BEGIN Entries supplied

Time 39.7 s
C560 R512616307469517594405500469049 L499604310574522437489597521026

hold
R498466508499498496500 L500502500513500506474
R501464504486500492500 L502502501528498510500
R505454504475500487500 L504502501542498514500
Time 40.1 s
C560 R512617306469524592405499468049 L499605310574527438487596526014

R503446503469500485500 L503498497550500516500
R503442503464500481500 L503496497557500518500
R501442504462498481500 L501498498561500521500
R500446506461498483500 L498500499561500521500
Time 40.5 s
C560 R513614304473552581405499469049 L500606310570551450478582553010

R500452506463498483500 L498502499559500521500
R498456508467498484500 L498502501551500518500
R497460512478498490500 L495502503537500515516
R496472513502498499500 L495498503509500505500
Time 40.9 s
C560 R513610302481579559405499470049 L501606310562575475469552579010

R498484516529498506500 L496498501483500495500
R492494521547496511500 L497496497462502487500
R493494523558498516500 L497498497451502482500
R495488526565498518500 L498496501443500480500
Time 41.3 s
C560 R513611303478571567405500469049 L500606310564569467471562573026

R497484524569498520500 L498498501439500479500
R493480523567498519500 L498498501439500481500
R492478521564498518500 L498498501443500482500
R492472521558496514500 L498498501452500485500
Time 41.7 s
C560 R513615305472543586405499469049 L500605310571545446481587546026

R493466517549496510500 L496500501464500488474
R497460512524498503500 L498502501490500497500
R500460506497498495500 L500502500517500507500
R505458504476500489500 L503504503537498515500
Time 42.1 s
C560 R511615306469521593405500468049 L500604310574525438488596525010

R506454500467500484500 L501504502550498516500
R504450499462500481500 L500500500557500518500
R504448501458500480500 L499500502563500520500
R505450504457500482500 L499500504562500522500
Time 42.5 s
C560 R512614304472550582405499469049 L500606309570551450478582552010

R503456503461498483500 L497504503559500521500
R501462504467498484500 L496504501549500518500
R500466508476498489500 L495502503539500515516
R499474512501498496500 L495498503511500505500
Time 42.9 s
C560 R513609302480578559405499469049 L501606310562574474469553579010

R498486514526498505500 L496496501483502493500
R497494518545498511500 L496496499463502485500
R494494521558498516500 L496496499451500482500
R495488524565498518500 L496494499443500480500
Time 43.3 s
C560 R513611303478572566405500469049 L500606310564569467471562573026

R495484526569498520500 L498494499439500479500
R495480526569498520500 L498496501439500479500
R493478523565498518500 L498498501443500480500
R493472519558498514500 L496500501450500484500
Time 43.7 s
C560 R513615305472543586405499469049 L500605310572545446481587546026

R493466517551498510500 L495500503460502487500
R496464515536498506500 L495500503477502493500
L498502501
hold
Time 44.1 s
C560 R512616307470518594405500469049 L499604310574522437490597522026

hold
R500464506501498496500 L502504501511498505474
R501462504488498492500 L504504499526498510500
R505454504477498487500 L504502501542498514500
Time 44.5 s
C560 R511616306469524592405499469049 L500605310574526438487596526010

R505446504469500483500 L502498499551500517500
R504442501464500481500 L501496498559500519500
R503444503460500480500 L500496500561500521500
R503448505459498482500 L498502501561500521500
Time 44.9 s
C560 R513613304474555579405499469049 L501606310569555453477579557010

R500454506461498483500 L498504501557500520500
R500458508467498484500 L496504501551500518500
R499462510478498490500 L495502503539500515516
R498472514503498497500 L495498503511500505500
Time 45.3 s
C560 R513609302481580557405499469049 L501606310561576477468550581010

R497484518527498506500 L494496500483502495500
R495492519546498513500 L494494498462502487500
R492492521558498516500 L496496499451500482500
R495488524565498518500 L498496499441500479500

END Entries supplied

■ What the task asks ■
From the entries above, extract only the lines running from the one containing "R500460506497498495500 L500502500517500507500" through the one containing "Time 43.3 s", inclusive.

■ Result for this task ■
R500460506497498495500 L500502500517500507500
R505458504476500489500 L503504503537498515500
Time 42.1 s
C560 R511615306469521593405500468049 L500604310574525438488596525010

R506454500467500484500 L501504502550498516500
R504450499462500481500 L500500500557500518500
R504448501458500480500 L499500502563500520500
R505450504457500482500 L499500504562500522500
Time 42.5 s
C560 R512614304472550582405499469049 L500606309570551450478582552010

R503456503461498483500 L497504503559500521500
R501462504467498484500 L496504501549500518500
R500466508476498489500 L495502503539500515516
R499474512501498496500 L495498503511500505500
Time 42.9 s
C560 R513609302480578559405499469049 L501606310562574474469553579010

R498486514526498505500 L496496501483502493500
R497494518545498511500 L496496499463502485500
R494494521558498516500 L496496499451500482500
R495488524565498518500 L496494499443500480500
Time 43.3 s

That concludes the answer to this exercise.